Although hypermobility itself isn't a medical condition, some people with hypermobile joints may be more likely to have aches and pains when doing everyday tasks. Symptoms of joint hypermobility syndrome include:
Four factors may affect whether or not you have hypermobile joints:
Your GP will be able to make a diagnosis of generalised joint hypermobility or joint hypermobility syndrome by examining you and asking you a series of questions.
The Beighton score is a quick measure of your flexibility using a standard set of movements at the thumb/wrist, fifth finger, elbows, lower back, and knees. A high Beighton score means you’re hypermobile but doesn’t mean you have joint hypermobility syndrome. If you have problems with joints other than those included in the Beighton score, then you should mention these to your doctor. Other joints which may be affected include the jaw, neck, shoulders, mid-spine, hips, ankles and feet.
The Brighton criteria take into account how many hypermobile joints you have and whether you've had pain in those joints. If you have four or more hypermobile joints and have had pain in those joints for three months or more then it's likely that you have joint hypermobility syndrome. These criteria also take account of other concerns such as dislocations, injuries to the tissues around the joints, and lax skin.
Joint hypermobility itself isn't something that can be 'cured' or changed. It's just the way your body is built. However, where it causes symptoms, these can often be controlled by pacing your activity. However, drug treatments are also available if you need them.

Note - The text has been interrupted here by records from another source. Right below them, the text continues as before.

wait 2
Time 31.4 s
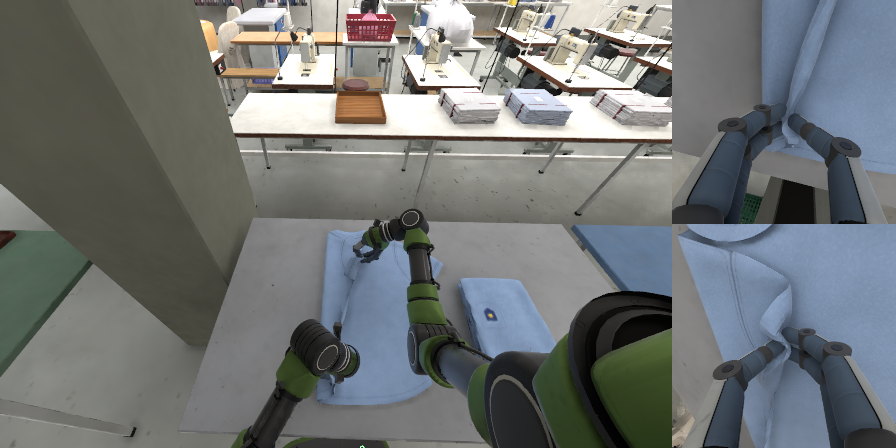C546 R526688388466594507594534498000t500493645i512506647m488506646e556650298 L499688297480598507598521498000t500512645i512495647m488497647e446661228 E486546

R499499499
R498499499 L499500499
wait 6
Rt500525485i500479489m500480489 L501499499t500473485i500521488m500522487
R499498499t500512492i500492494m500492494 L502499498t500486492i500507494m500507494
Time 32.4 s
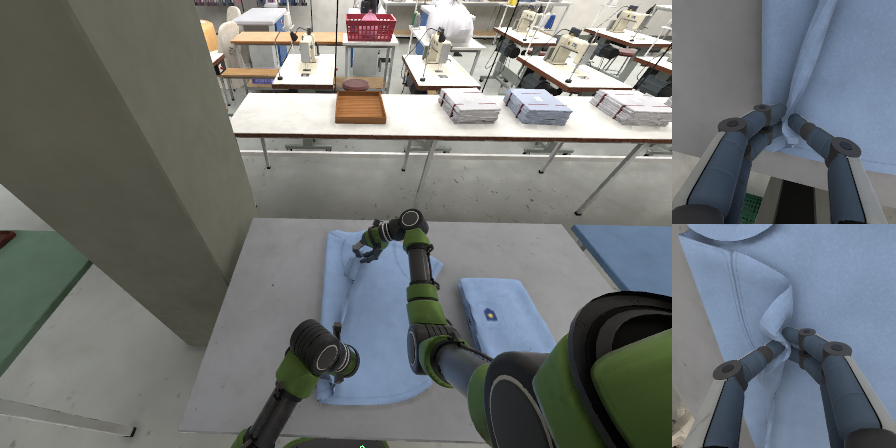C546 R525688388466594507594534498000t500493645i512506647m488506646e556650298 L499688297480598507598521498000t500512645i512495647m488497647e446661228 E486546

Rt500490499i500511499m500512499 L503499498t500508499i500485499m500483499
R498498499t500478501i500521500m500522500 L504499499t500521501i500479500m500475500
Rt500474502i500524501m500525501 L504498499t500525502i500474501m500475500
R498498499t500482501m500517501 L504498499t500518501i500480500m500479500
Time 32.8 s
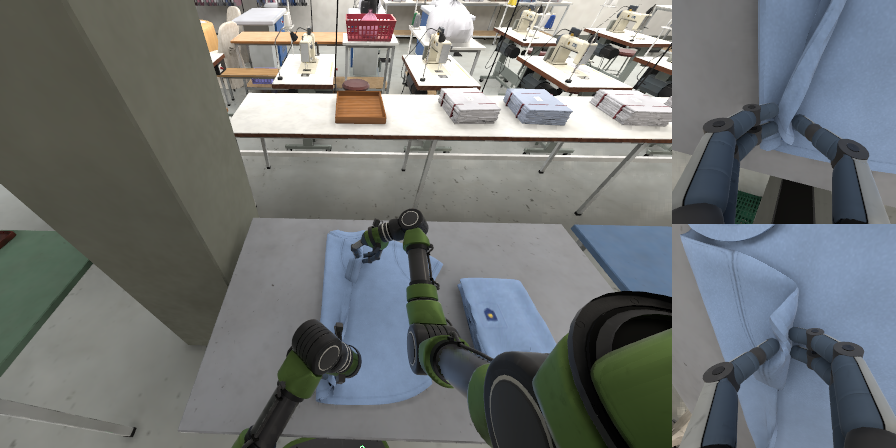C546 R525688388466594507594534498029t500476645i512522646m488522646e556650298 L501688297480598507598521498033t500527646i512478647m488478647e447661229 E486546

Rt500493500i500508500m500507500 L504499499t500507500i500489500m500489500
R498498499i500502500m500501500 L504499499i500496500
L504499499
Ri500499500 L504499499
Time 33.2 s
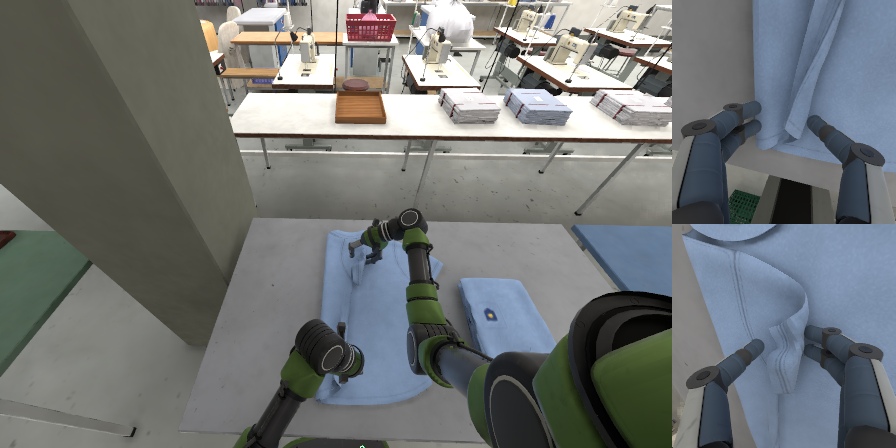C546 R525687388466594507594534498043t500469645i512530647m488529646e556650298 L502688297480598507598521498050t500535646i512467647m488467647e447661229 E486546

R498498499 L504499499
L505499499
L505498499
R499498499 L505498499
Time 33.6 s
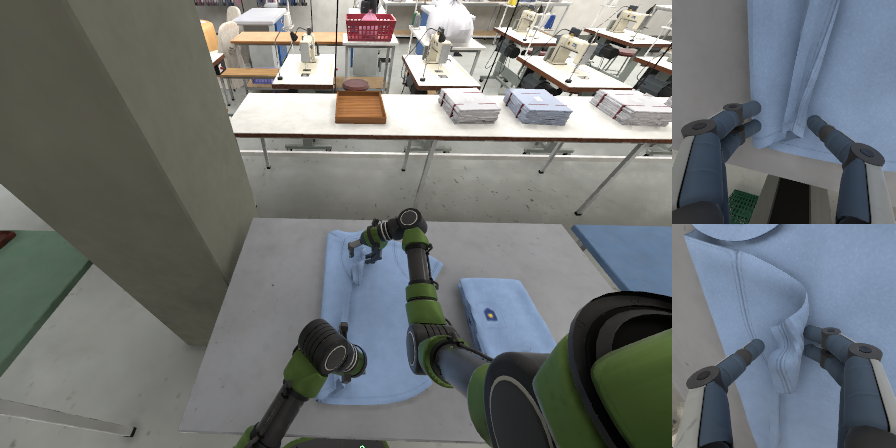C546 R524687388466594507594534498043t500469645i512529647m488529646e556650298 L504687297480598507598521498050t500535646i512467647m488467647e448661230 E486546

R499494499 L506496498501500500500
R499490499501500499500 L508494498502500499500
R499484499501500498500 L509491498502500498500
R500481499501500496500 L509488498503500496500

Research has shown the value of exercise. In most cases you can ease your symptoms by doing gentle exercises to strengthen and condition the muscles around the hypermobile joints. The important thing is to do these strengthening exercises often and regularly but not to overdo them. Use only small weights, if any.
You can use splints, taping or firm elastic bandages if you need to protect against dislocation. An occupational therapist or physiotherapist can advise on these.
Managing your symptoms
There are several steps you can take to help yourself in your daily life.
Regular exercise is important as part of a healthy lifestyle, and there’s no reason why people with hypermobile joints shouldn’t exercise. However, if you find that certain sports or exercises involve movements that cause pain then you should stop these activities until it's clear why there is pain. With the right strengthening exercises it may be possible to return to these activities without increasing pain. A physiotherapist can advise you about exercises to improve control of the movements and loads required in your preferred sport or exercise.
Swimming can help, where the weight of your body is supported by water, although breaststroke can irritate the knee and hip, so it's best to paddle your legs. We also recommend cycling.
If any of your joints dislocate regularly it may help to wear a splint or elastic bandage while exercising. You may need to see a physiotherapist or orthotist for supports if this is a significant problem.
There’s a wide variation in the shape of the foot in people who are hypermobile. Most tend to have flat feet but a few have a high-arched foot. Special insoles in your shoes (orthoses) may help to support the arch of the foot. By re-aligning the foot and the way the body's weight passes through the legs it may help balance and reduce pain in the foot, ankle, leg, hip and lower back.